The pool of underrepresented minorities applying for faculty positions is also limited. Only 4.6 percent of the School of Medicine’s 569 full-time faculty came from underrepresented minorities as of 2013, according to the LCME report.

Lockette wants to change that so more MU students can create connections with mentors from similar backgrounds. He said Delafontaine has made efforts to attract more underrepresented faculty, such as creating a diversity lecture series with successful speakers who are minorities.
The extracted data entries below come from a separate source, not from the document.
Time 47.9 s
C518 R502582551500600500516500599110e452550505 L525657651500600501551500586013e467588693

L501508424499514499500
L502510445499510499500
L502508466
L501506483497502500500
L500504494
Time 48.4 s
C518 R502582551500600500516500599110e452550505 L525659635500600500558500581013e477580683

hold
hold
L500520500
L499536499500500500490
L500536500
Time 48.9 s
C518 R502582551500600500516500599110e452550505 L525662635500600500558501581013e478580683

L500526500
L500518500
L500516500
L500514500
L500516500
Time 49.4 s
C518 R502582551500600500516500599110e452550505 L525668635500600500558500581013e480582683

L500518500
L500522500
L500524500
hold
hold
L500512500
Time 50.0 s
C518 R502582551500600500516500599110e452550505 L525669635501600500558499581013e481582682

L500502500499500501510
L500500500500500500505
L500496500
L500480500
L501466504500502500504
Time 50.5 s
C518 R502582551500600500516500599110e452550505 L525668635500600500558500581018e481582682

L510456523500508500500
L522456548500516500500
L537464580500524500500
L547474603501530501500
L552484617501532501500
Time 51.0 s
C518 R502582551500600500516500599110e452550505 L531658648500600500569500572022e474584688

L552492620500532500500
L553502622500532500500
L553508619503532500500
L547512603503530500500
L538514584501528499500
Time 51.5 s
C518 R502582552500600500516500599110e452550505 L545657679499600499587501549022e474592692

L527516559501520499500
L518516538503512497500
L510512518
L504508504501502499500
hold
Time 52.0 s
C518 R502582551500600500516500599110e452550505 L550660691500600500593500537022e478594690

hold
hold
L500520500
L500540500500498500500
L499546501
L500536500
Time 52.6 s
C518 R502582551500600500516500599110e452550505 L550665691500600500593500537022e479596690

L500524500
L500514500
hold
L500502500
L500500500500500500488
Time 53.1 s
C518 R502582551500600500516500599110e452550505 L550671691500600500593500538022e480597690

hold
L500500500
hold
“It’s important for students to have ideal role models,” Lockette said. “Students live up to the perceptions and expectations you have of them. When you have accomplished faculty that are minorities, it sends an implicitly strong message to minority students.”

School of Medicine assistant professor Camila Manrique has learned that improving race relations is slow, steady work. She’s been examining the racial climate across MU for the past year and a half as a member of the Faculty Council Race Relations Committee.

Manrique said the committee openly discussed issues of race in a respectful environment, and she found that was effective in opening members’ minds to views and experiences outside their own. Now, their goal is to seed similar discussion groups within individual schools and departments across campus.

Manrique has connected with other professors in the medical school who she said are willing to listen and engage. She’s hopeful that there’s a will to make changes among faculty and administrators.

Medical students have also taken the initiative to start discussions about the school’s climate. After graduate student Jonathan Butler began a hunger strike last fall calling for UM System President Tim Wolfe’s resignation, a group of students set up roundtable discussions about diversity, second-year medical student Benjamin Vega said.

While starting discussions is one important step, increasing diversity in the school isn’t a simple or easy process, Manrique said. She believes it will take years of investing in local communities to widen the pipeline of underrepresented students going to medical school.

“We need to do more,” Manrique said. “It’s a joint effort of everyone involved in the medical school to create a more diverse environment.”